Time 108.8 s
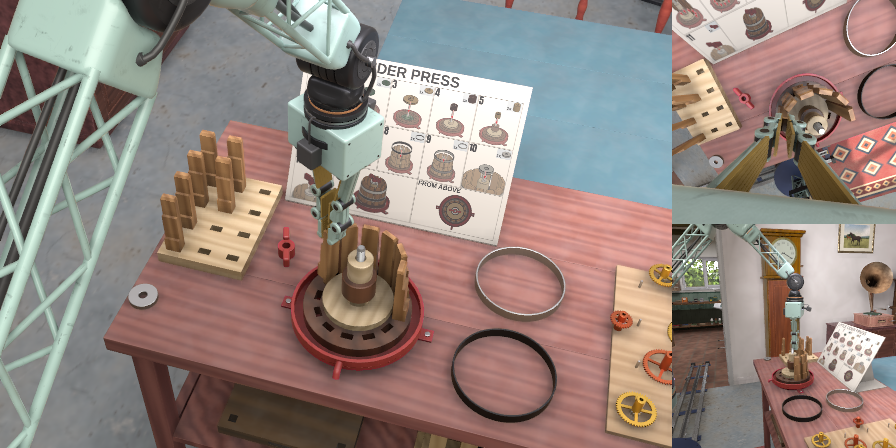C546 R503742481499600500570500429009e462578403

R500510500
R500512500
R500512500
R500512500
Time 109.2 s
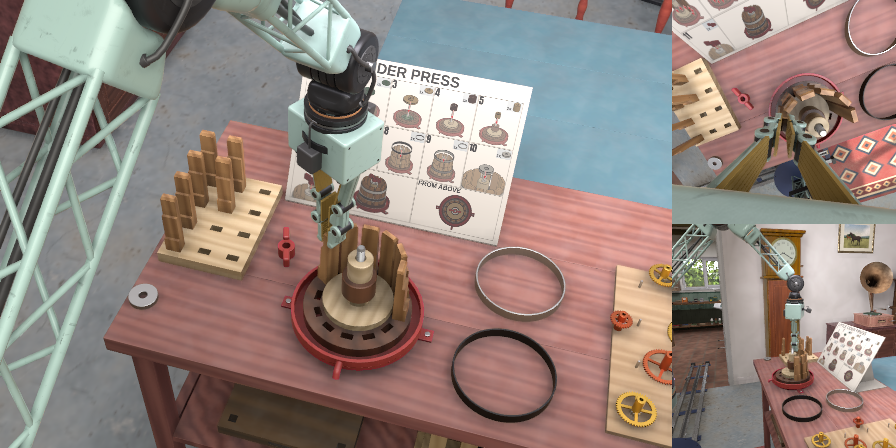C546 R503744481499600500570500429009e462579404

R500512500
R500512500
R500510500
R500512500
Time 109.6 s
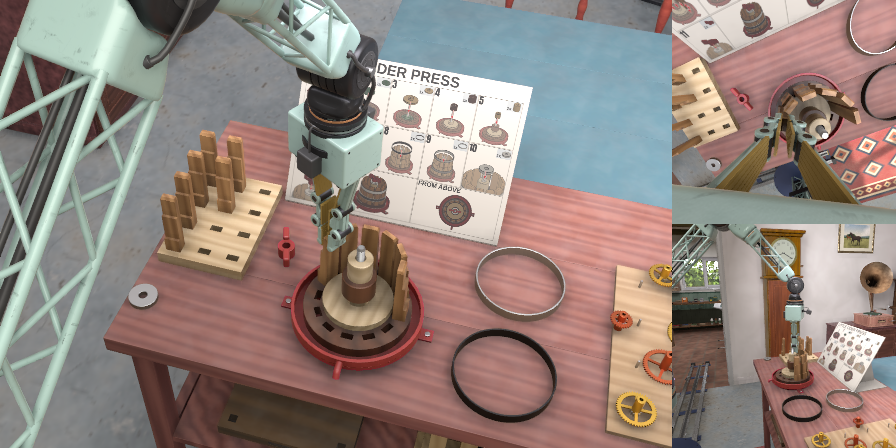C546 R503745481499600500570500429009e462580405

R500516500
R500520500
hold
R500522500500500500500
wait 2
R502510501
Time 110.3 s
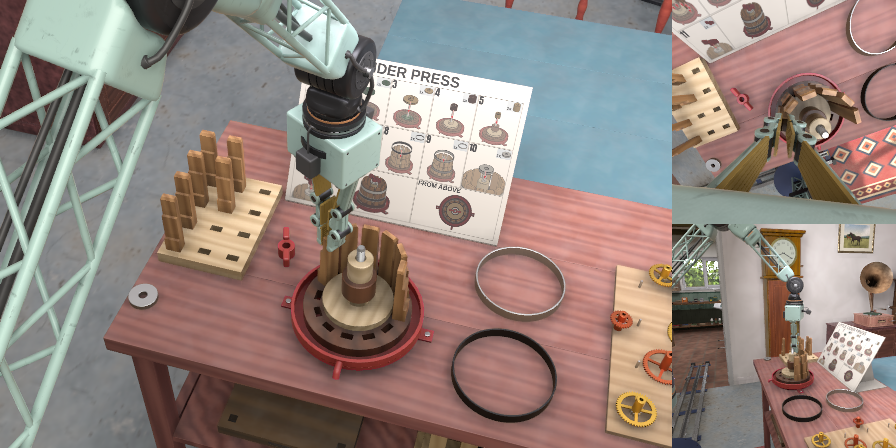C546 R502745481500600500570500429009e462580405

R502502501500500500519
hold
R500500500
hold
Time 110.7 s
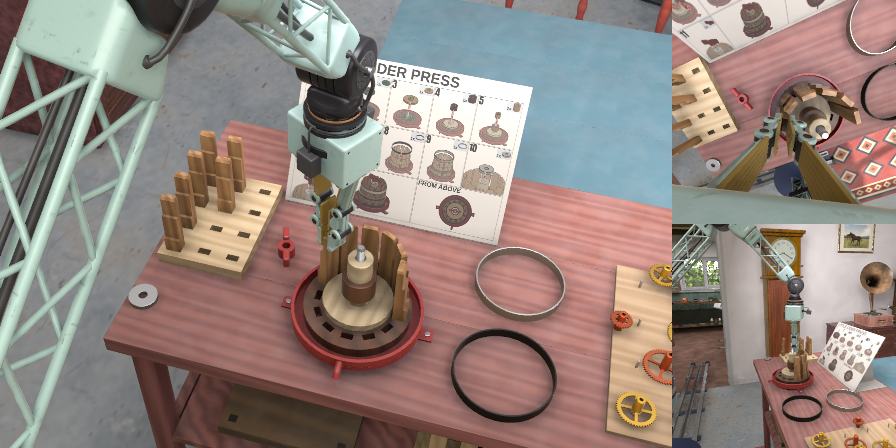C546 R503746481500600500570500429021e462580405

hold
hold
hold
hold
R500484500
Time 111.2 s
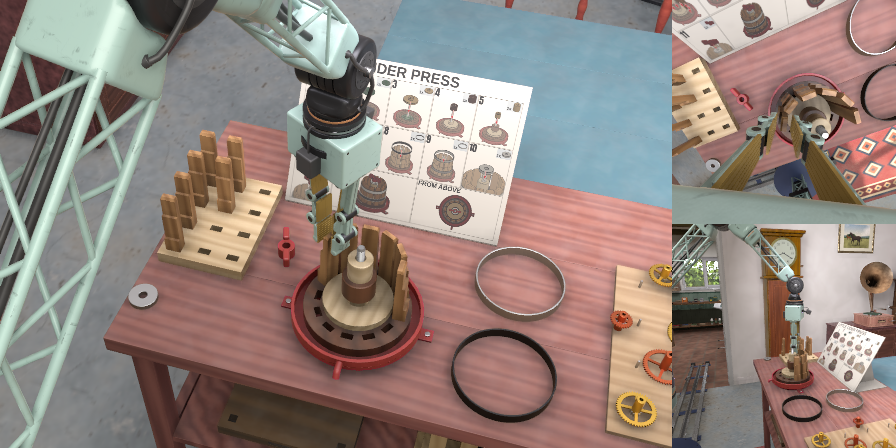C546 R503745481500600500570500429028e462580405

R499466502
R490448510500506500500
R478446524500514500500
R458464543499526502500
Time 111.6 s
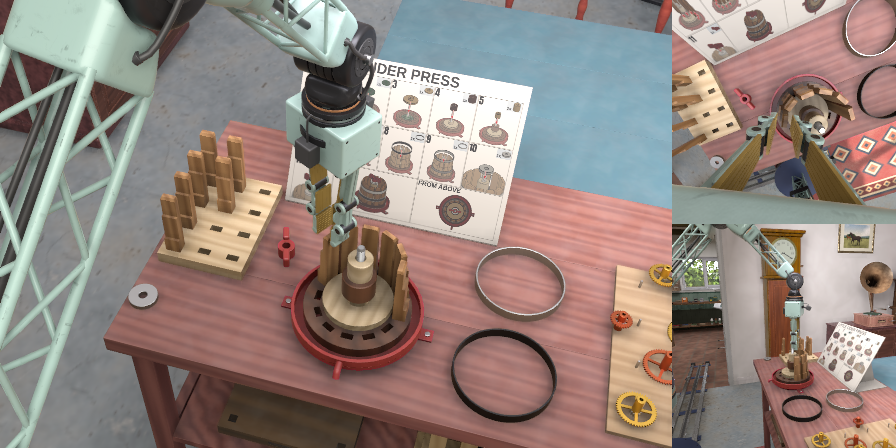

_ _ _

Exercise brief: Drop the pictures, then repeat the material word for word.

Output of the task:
Time 108.8 s
C546 R503742481499600500570500429009e462578403

R500510500
R500512500
R500512500
R500512500
Time 109.2 s
C546 R503744481499600500570500429009e462579404

R500512500
R500512500
R500510500
R500512500
Time 109.6 s
C546 R503745481499600500570500429009e462580405

R500516500
R500520500
hold
R500522500500500500500
wait 2
R502510501
Time 110.3 s
C546 R502745481500600500570500429009e462580405

R502502501500500500519
hold
R500500500
hold
Time 110.7 s
C546 R503746481500600500570500429021e462580405

hold
hold
hold
hold
R500484500
Time 111.2 s
C546 R503745481500600500570500429028e462580405

R499466502
R490448510500506500500
R478446524500514500500
R458464543499526502500
Time 111.6 s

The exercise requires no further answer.